Alarm was raised in the media this week about a “national security threat” to the United States from Russia, ostensibly a nuclear space-based weapon. The news came after the Republican chair of the US House of Representatives intelligence committee, Mike Turner, unusually went public with an allegation based on classified intelligence that had not yet been properly discussed across the National Security briefing channels.
The fact that a cryptic, public allegation was made about a threat in space, combined with repetitions of one unnamed source referring to a potential nuclear capability, has led to some sensationalised news articles, and a lot of misleading conclusions, that Russia has a nuclear space weapon. Lack of clarity can lead to misunderstanding, misinterpretations, and possible missteps, which are in fact the biggest threats to space security.
This news is useful in terms of raising awareness of the high stakes in space security. But as became clear when White House National Security Communications Adviser John Kirby spoke earlier today, this potential capability does “not pose an urgent threat to the United States”– i.e.: it doesn’t yet exist.
We do know all the great powers, many middle powers and even smaller nations are developing counter-space capabilities, most of which are non-kinetic, and the most effective of which have temporary, but highly impactful effects. But this is not “Star Wars”, there are no space-based nuclear weapons.
Space is critical to national, regional and international security, because of how integral space-based services are to civil life and military operations. Satellites have been key military sources of intelligence, surveillance and reconnaissance (ISR) since the 1960s, and continue to be so today. Space-based communications, internet and navigation (such as GPS) are part of our daily lives without most of us thinking about where they come from, and they are a major source of military communications, operational navigation on land, at sea and in the air, as well as guidance for precision weapons.
Because of these high dependencies, space has itself become a strategic domain. In recent decades, increasingly sophisticated counter-space capabilities have been developed globally to interfere with these systems. The most effective way to compromise an adversary’s eyes and ears is to interfere with their space systems, whether by jamming a signal, listening in on a signal, spoofing a false positioning signal, or undertaking a cyberattack on a satellite operation. These are all temporary, reversible means of targeting a satellite or the signals and data it sends to Earth. There is a reason these means are preferred over kinetic, destructive means.
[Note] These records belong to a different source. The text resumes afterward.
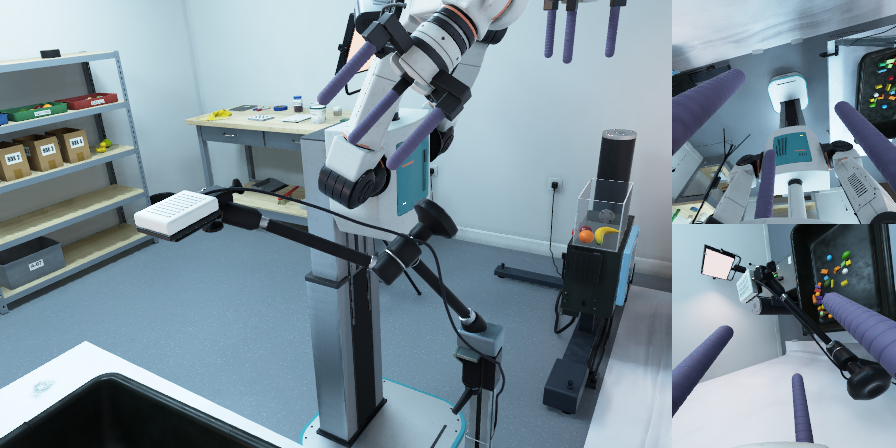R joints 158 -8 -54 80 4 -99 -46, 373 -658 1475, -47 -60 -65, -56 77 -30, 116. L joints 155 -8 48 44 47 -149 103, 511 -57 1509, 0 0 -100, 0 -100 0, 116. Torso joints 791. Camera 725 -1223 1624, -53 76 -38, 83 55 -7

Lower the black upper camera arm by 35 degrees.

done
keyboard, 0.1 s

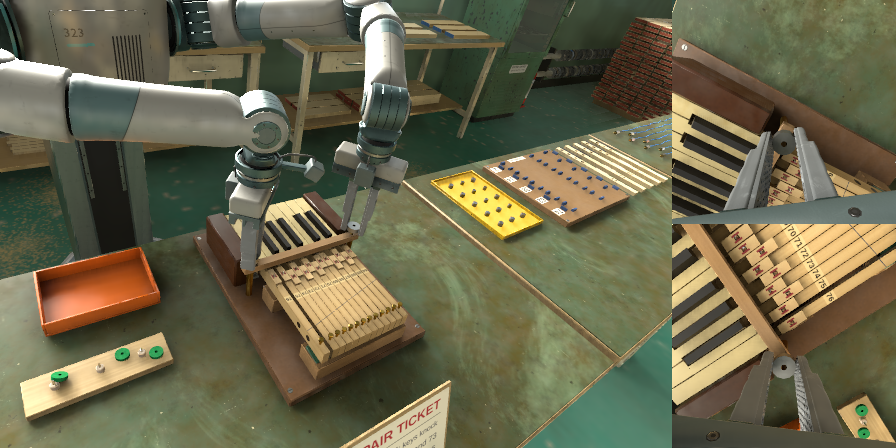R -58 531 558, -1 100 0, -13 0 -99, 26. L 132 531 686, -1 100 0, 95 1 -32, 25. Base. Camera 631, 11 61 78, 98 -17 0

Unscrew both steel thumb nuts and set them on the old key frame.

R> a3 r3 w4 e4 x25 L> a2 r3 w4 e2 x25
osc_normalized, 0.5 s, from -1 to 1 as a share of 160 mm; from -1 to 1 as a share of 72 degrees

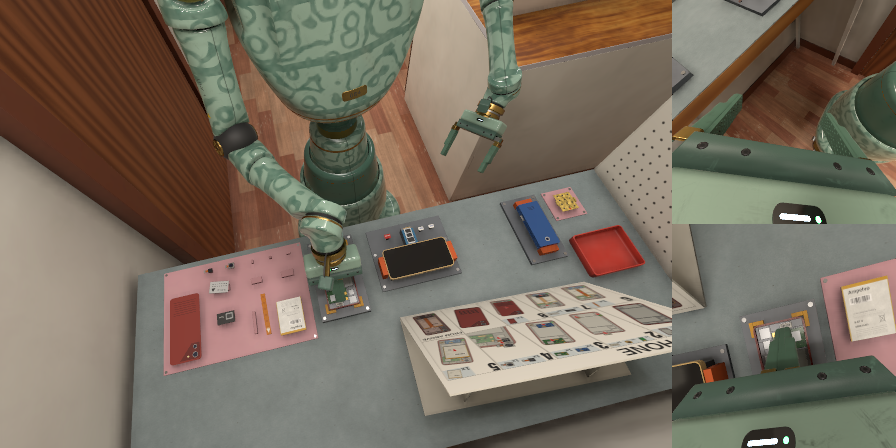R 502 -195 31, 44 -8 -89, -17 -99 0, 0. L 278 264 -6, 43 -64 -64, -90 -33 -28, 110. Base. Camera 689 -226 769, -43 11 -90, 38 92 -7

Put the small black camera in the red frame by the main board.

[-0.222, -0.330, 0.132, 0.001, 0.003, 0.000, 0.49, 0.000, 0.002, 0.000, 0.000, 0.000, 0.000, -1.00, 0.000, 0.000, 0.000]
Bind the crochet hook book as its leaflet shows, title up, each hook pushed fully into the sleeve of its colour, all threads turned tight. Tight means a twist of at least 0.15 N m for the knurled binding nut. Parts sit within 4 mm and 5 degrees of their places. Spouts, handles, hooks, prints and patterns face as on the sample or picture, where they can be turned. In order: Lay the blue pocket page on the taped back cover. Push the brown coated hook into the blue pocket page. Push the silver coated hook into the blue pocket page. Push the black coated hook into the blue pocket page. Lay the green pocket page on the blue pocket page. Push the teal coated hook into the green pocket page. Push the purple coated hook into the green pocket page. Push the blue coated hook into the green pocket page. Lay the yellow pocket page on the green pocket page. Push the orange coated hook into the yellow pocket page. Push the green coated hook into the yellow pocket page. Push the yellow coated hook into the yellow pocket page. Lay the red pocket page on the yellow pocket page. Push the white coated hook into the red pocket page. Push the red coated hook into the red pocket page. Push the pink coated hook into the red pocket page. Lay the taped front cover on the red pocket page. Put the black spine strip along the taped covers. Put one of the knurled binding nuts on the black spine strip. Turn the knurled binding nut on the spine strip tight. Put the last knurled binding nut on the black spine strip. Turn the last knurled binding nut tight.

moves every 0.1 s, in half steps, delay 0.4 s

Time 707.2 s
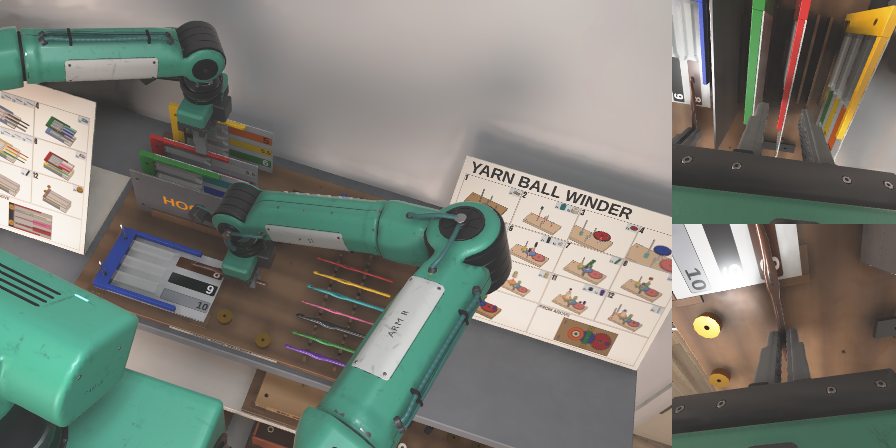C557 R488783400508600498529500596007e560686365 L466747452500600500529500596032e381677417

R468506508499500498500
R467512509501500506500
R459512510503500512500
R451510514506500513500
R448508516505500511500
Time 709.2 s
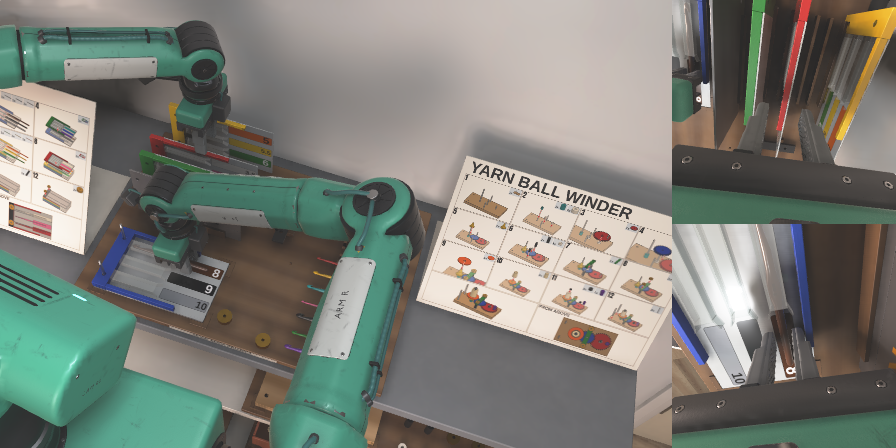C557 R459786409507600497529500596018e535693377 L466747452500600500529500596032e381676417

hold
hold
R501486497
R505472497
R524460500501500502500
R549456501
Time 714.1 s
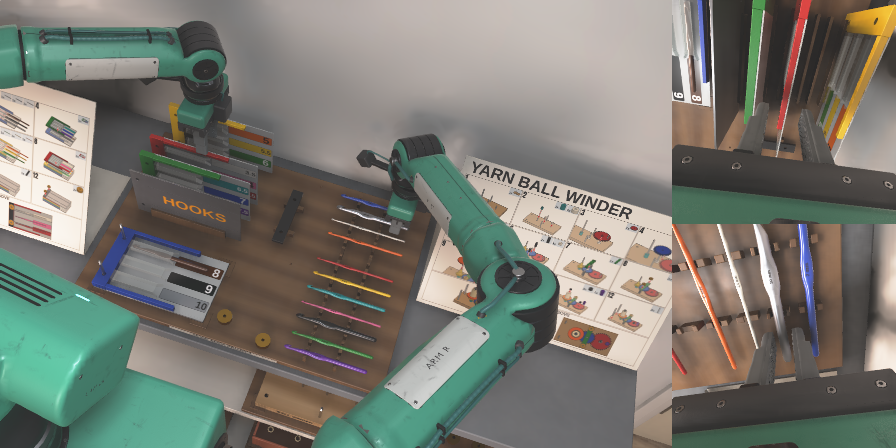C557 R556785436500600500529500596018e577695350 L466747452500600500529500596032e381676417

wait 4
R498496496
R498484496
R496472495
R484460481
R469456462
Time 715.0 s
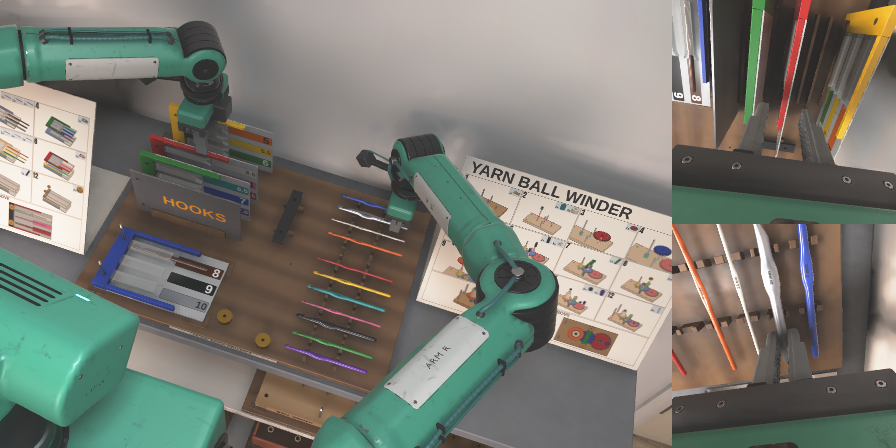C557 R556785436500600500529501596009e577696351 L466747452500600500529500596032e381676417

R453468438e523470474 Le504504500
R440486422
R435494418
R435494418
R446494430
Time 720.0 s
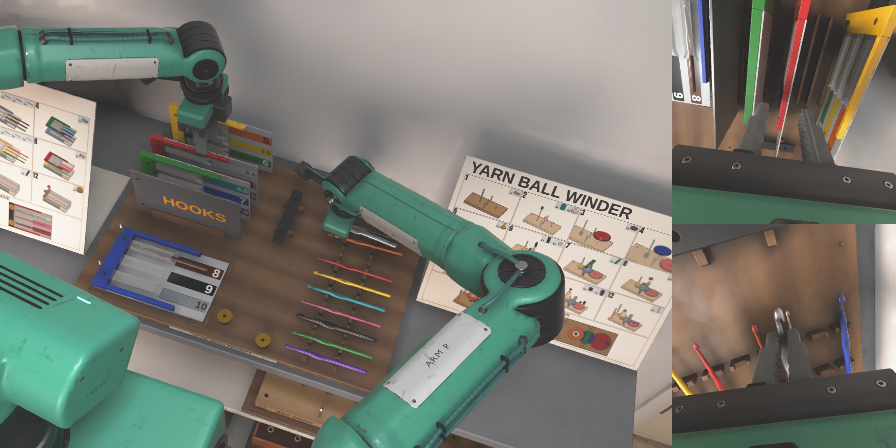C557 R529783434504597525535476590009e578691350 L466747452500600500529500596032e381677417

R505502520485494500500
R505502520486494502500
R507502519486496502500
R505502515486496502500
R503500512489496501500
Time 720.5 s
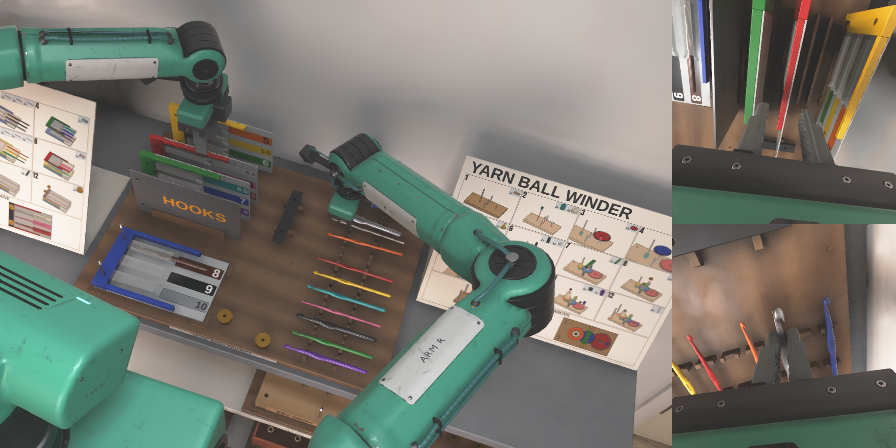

Nuclear weapons (and weapons of mass destruction) are the only type of weapon prohibited in the 1967 Outer Space Treaty, in article IV. The Soviets and the United States, together with many other countries, were able to agree on this treaty at the height of the Cold War, because they realised that strategic restraint was the only way to ensure they would both continue to have access to this new critical domain. In other words, after their own nuclear and Electro-Magnetic Pulse tests in the 1960s, they realised there was no way to contain the effects of such weapons, and their own capabilities would be impacted. A lose-lose scenario.
Perhaps the strongest lessons came from the US nuclear test known as Starfish Prime, which took out US, UK and other national satellite capabilities, reaching from the east coast of the United States to Australia. US and Soviet decision-makers realised they needed to secure their own access to space by prohibiting such weapons, and other countries pushed to ensure these superpowers would not take nuclear war to space, denying access to space for others.
The inability to contain the effects of destructive anti-satellite weapons is the very reason we see a norm currently emerging that testing ground-based anti-satellite missiles is irresponsible. The debris they create is uncontrolled, long-lasting, and threatens every single satellite in orbit. Russia is not the only country to have tested this capability (in 2021). China (2007), the United States (2008), and India (2019) have all done so, and we know that the effects are indiscriminate, which also renders use of these weapons unlawful under international humanitarian law.
But despite misleading headlines, there is nothing publicly available about this current threat from Russia which suggests that a nuclear weapon is at issue. There is no doubt Russia has ground-based nuclear capabilities. It would be easy to assert that Russia is ready to go rogue, since it has been blockading all UN space security initiatives. But Russia can absolutely not afford to lose its own space capabilities right now, such as intelligence, surveillance and reconnaissance, navigation, communications, weapons guidance. A space-based nuclear weapon would threaten its own critical infrastructure, there is no way it would do this.
It’s possible that a nuclear-powered space asset is at issue (remembering again that the capability in question does not yet exist). In the past, Russia has used nuclear powered satellites, the UN has adopted principles for the safe use of nuclear power sources in outer space, and there is research being done globally on more sophisticated nuclear power today. The destructive impacts of sourcing and processing uranium is cause for concern on Earth, but if the capability potentially being developed by Russia is nuclear powered – for example, an electronic warfare satellite – that’s not a nuclear weapon.
Whatever it may be, it’s clear that space security is now top of the agenda, as it very much should be in when considering modern warfighting, the need to protect space systems, and the risks to civilians of loss of critical space-based services. It’s in everyone’s interests to advance the UN agenda on reducing space threats through norms, rules and principles of responsible behaviours in space, to avoid escalatory sensationalisation.